These days it’s easy to think of Portugal as a perennial World Cup team, as one of world soccer’s tenured elite. They have Cristiano Ronaldo, of course, and way back when they had Eusebio. Glory present and past, right? Well, not so much. Coming onto the 20th World Cup, Portugal has only qualified six times. It took 36 years for the Seleção to reach its first tournament and another 20 after that to reach its second. But, still, these days, it’s hard to think of Portugal as anything but a consistent presence. Qualified now for their fourth tournament in a row, they’re looking to improve on a run of two straight trips to the knockout round. If Ronaldo stays at the height of his powers, don’t rule anything out. If he falters…
Goalkeepers: Beto (Sevilla), Eduardo (Braga), Rui Patrício (Sporting)
Defenders: Andre Almeida (Benfica), Bruno Alves (Fenerbahce), Fabio Coentrao (Real Madrid), Joao Pereira (Valencia), Neto (Zenit St Petersburg), Pepe (Real Madrid), Ricardo Costa (Valencia)
Midfielders: Joao Moutinho (Monaco), Miguel Veloso (Dynamo Kiev), Raul Meireles (Fenerbahce), Ruben Amorim (Benfica), William Carvalho (Sporting Lisbon), Rafa (Braga)
Forwards: Cristiano Ronaldo (Real Madrid), Eder (Braga), Helder Postiga (Lazio), Hugo Almeida (Besiktas), Nani (Manchester United), Varela (FC Porto), Vieirinha (Wolfsburg)
Getting Portugal to the semifinals of Euro 2012 and landing a spot in Brazil has secured Paulo Bento’s reputation as one of the hottest young coaches in world soccer. His teams may not be exciting, but he’s managed to get Ronaldo’s club form on display for Portugal, which is enough to carry a team far
4-3-3: (GK) Patricio – (D) Pereira, Pepe, Alves, Coentrao – (M) Meireles, Moutinho, Veloso – (F) Nani, Postiga, Ronaldo
Group G schedule
June 16: vs. Germany in Salvador
June 22: vs. United States in Manaus
June 26: vs. Ghana in Brasilia
How they qualified
Portugal struggled more than their group draw would have suggested. The apparent favourites, they spent much of the group stage in second or even third place, trailing Russia and Israel through a perpetually stalled campaign. The core of that struggle was a run from matchday three to matchday six: of nine possible points, Portugal collected just two. In the end, the Portuguese managed to collect themselves in the nick of time, to scrape across the line and survive a deadly looking playoff against Sweden thanks to Ronaldo’s four-goal master class.
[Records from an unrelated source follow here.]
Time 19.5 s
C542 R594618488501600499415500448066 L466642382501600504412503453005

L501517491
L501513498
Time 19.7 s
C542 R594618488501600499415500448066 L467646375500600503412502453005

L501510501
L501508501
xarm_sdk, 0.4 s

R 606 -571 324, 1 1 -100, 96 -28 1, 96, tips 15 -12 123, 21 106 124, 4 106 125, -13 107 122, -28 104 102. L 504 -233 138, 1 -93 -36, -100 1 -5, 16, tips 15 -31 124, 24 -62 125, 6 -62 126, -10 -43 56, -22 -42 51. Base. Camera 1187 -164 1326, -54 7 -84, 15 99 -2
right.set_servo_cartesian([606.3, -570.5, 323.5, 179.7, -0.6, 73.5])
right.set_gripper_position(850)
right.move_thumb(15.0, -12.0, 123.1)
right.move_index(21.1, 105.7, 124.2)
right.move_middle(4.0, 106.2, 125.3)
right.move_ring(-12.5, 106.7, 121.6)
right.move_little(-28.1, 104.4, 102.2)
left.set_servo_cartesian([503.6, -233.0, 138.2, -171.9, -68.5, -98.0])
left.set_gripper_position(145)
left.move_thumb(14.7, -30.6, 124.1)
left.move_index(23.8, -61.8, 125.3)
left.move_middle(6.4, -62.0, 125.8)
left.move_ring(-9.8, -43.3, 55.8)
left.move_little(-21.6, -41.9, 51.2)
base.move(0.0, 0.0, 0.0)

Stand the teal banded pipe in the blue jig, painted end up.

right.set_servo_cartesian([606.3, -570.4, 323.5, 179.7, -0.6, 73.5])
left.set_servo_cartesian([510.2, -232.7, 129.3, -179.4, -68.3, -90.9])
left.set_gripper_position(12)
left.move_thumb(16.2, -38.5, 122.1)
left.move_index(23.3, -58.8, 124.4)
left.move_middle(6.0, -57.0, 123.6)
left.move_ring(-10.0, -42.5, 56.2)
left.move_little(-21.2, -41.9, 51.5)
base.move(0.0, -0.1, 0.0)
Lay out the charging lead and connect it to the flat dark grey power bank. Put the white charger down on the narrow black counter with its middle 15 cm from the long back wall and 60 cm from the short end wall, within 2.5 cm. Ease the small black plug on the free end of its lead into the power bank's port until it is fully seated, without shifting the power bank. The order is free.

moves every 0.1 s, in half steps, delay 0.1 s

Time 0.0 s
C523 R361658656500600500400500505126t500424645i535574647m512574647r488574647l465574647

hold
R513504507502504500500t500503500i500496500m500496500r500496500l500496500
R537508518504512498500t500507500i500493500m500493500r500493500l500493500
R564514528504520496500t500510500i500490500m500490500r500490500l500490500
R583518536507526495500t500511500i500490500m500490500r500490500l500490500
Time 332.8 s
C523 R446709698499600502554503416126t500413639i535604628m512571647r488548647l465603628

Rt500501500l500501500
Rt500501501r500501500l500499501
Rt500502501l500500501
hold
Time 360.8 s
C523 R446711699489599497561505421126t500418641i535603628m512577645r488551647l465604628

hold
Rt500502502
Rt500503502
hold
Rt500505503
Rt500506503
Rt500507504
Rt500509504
Rising to the occasion. Consider the playoff against Sweden: Faced with the threat of missing out on Brazil, Portugal stepped up and won the first leg at home. Faced with an Ibrahimovic-inspired comeback in Stockholm, they stepped up and secured the win. In Euro 2012, they beat World Cup–runners up the Netherlands in the group stage, and only lost to eventual winner Spain on penalties in the semifinals. This is a big-stage team, led by the biggest big-stage club player of them all, Cristiano Ronaldo.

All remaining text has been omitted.